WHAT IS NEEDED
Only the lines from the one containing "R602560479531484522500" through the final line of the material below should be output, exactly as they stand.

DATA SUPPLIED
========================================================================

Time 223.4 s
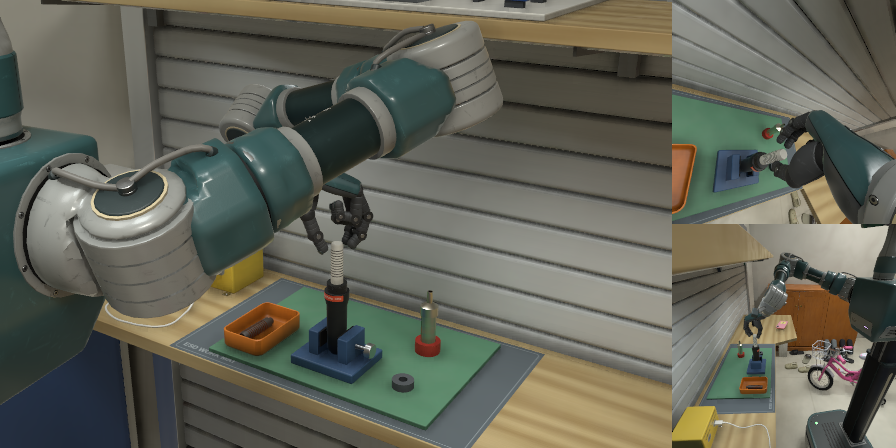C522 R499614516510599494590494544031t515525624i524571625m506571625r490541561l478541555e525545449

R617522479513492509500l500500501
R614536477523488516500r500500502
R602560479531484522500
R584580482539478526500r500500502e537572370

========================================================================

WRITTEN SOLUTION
R602560479531484522500
R584580482539478526500r500500502e537572370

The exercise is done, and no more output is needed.